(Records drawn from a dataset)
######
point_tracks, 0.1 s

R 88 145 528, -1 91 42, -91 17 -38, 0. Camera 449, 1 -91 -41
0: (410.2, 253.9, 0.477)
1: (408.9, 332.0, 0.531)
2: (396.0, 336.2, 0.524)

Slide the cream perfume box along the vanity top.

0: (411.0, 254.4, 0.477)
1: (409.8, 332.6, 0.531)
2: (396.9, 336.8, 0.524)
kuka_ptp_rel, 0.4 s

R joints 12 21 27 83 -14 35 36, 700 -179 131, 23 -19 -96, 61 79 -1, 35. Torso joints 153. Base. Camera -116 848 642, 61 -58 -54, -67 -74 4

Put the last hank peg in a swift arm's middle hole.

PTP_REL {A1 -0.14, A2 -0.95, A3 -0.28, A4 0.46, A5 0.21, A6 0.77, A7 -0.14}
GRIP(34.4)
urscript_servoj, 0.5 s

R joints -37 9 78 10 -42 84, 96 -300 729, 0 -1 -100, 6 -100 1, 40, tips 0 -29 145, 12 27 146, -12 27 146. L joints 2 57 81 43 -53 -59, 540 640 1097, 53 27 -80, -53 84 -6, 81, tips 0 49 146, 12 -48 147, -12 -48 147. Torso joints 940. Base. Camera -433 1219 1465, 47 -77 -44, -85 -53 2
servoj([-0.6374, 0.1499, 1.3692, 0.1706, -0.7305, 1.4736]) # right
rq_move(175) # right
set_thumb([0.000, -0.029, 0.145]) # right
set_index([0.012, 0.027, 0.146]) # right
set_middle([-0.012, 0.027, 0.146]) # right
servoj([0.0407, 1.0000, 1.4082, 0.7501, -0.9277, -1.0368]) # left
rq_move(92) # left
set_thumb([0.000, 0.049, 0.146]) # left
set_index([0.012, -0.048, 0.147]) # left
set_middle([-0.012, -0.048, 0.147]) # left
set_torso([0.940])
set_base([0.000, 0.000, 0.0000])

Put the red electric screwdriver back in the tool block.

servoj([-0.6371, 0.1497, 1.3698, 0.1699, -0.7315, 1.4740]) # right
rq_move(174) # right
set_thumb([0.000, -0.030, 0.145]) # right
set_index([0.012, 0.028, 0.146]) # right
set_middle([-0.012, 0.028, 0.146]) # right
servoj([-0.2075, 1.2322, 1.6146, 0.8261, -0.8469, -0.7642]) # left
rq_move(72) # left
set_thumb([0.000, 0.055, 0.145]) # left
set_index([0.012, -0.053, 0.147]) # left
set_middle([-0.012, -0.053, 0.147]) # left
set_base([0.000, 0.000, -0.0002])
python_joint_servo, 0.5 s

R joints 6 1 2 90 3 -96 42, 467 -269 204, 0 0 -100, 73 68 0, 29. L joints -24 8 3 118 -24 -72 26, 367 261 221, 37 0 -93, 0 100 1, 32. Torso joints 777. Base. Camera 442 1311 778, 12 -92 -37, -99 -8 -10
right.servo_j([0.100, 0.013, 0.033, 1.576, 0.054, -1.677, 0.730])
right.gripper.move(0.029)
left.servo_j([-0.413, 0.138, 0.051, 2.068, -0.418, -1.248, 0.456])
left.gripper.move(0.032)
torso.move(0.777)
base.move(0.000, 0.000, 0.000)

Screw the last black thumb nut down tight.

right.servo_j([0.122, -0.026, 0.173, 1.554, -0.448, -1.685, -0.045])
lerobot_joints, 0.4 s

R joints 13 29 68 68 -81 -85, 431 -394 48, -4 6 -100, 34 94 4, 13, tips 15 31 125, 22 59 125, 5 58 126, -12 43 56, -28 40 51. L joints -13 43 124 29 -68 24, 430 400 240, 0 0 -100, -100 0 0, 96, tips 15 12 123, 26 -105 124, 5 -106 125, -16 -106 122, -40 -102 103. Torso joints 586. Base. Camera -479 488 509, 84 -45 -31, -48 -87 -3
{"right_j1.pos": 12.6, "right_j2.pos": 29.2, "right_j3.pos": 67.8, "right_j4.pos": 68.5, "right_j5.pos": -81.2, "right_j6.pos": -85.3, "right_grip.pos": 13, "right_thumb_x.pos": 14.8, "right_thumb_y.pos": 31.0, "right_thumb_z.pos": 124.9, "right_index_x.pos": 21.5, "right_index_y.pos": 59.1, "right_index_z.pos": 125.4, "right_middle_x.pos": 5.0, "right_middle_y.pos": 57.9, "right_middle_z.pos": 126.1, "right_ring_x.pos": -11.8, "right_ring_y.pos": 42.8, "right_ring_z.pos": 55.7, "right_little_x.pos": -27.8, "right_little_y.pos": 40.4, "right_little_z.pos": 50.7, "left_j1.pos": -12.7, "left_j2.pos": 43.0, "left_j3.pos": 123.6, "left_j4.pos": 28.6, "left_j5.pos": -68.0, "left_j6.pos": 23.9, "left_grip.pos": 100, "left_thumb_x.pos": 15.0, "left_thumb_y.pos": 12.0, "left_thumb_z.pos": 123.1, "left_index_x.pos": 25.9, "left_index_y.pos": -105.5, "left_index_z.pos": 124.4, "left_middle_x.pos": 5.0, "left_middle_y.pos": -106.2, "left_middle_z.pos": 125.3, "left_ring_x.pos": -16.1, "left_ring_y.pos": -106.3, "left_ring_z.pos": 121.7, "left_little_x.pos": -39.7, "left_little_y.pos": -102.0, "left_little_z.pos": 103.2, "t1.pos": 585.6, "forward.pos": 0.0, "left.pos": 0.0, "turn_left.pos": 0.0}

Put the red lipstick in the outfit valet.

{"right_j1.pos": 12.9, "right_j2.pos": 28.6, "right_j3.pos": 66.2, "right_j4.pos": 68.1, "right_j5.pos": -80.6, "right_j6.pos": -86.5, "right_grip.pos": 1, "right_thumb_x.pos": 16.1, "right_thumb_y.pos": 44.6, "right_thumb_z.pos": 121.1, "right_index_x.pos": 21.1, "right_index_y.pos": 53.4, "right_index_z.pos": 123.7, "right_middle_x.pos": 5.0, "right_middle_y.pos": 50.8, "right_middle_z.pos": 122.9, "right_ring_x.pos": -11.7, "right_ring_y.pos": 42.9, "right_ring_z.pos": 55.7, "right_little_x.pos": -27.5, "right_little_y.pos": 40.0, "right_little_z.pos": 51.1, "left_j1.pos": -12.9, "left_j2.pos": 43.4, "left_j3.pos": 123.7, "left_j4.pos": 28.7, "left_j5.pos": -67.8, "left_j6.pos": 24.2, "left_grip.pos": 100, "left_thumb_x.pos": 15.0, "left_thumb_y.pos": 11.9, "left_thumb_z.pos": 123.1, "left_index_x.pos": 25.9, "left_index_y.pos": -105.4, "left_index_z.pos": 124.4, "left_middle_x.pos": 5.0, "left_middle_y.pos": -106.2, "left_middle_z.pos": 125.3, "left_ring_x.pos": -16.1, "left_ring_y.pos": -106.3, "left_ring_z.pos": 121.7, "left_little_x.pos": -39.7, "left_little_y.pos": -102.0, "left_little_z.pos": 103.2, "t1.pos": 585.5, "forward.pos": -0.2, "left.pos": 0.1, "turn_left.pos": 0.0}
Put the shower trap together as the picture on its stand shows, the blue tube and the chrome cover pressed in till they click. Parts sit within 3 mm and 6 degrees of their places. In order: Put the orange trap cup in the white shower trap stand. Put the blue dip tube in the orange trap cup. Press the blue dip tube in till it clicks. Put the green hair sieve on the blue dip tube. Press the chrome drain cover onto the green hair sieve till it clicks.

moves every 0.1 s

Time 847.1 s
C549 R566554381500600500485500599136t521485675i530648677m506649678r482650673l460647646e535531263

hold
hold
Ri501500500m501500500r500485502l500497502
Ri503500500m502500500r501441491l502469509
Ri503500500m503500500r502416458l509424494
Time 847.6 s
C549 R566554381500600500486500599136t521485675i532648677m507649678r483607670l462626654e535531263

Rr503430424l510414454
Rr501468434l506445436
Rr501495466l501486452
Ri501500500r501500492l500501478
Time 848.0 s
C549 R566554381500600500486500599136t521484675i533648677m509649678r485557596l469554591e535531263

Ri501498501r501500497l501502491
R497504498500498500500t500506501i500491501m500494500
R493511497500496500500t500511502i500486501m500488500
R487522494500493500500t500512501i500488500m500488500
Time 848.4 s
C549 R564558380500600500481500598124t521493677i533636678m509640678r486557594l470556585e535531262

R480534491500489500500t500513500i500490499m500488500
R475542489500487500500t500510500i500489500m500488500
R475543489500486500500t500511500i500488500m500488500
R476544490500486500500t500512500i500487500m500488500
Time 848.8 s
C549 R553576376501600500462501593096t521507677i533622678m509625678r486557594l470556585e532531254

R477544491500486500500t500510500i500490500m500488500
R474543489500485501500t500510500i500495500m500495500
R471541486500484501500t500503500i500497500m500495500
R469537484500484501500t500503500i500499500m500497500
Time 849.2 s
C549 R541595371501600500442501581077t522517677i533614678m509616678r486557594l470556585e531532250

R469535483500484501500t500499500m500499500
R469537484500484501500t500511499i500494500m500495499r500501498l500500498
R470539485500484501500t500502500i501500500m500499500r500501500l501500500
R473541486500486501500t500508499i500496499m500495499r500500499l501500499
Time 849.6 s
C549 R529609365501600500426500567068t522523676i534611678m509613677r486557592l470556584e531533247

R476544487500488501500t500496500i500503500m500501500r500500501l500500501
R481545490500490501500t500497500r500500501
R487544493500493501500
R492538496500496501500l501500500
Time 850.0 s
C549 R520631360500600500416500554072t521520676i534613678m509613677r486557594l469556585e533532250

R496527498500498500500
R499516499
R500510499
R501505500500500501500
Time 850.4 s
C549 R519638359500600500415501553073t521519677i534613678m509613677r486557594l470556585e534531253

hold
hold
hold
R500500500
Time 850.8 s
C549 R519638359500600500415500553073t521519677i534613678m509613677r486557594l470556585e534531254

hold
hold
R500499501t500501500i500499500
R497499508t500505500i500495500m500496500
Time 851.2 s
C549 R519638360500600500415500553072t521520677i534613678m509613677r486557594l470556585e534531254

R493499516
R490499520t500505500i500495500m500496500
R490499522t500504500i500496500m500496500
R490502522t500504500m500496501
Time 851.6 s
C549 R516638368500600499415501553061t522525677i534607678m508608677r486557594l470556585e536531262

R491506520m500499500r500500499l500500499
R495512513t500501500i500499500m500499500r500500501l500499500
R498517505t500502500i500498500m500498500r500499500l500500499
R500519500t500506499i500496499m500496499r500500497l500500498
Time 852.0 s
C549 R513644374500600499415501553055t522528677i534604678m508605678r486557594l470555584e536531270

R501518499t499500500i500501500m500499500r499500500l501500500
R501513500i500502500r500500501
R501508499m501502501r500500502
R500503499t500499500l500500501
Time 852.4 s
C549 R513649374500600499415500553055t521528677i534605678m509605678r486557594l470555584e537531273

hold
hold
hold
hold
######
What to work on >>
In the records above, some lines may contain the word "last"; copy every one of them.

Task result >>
Put the last hank peg in a swift arm's middle hole.
Screw the last black thumb nut down tight.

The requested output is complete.